Johnson has remained a playful and dedicated student of the finer points of genre ever since. Brick, his award-winning 2005 feature, reimagined a Dashiell Hammett gumshoe in a contemporary American high school. The Brothers Bloom (2008) was a surreal, romantic caper. With Looper, Johnson references obscure delights like Katsuhiro Otomo’s Domu and pop classics like Back to the Future’s disappearing photo.

“It makes no sense that the family are disappearing one by one if you think about it,” says Johnson. “But it makes perfect movie sense.”

In keeping with Johnson’s genre mashing back catalogue, Looper is also a western.

“I hope I left enough western things in there that you can just notice it,” says Johnson. “The whole movie sets up this moral choice between Joe’s life in the city and Emily Blunt’s character’s life on a farm. So westerns were a big influence. And Witness with Harrison Ford. I love that movie dearly. I went back and watched it over and over to figure out how to maintain tension when you’re stuck on a farm. It’s amazing how they structured it.”

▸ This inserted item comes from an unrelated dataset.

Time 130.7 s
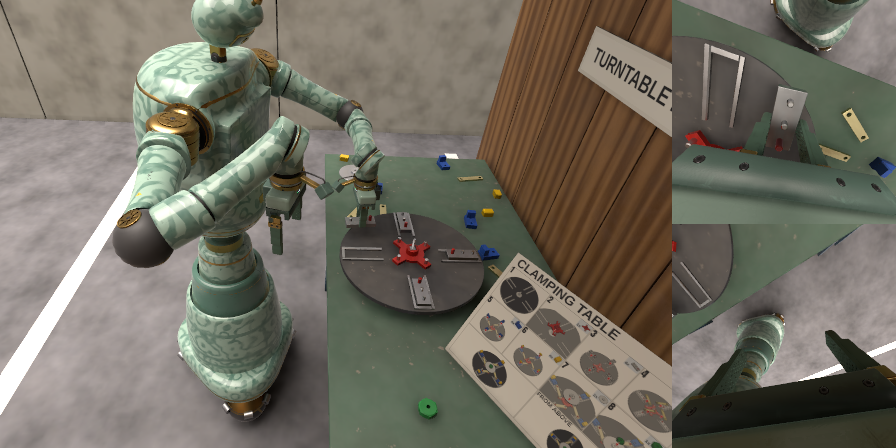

The buzz around Looper is particularly gratifying after the lukewarm response afforded The Brothers Bloom, a film many dismissed as a product of Difficult Second Album syndrome.

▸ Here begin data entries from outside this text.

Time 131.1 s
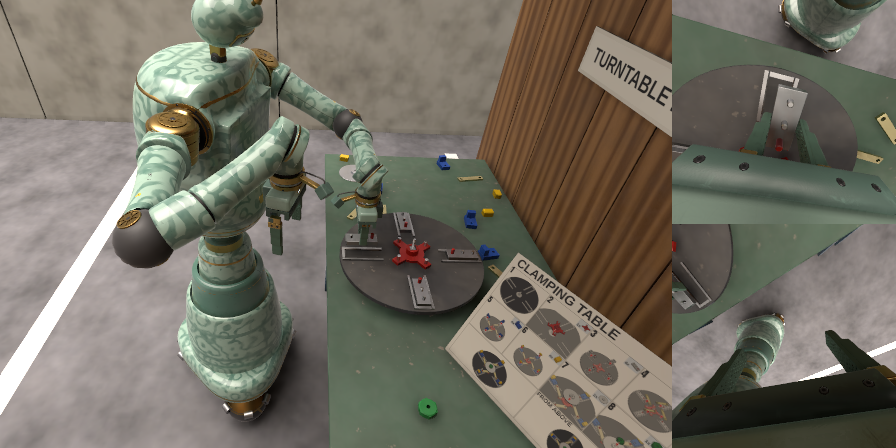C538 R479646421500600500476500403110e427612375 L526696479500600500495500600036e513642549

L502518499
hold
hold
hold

“It’s so nice seeing Looper in adverts,” says Johnson. “That’s a big leap up for us. But you know I’m a big believer that a film will always find its audience. You can sit around and blame marketing, but sometimes, for whatever reason, films don’t connect with audiences in theatres. It’s been really nice to people connecting with Brothers Bloom on DVD and Netflix. On a long enough timeline, people find the film they were meant to see.”

He pauses.

“But hopefully this one will find its audience just a little sooner.”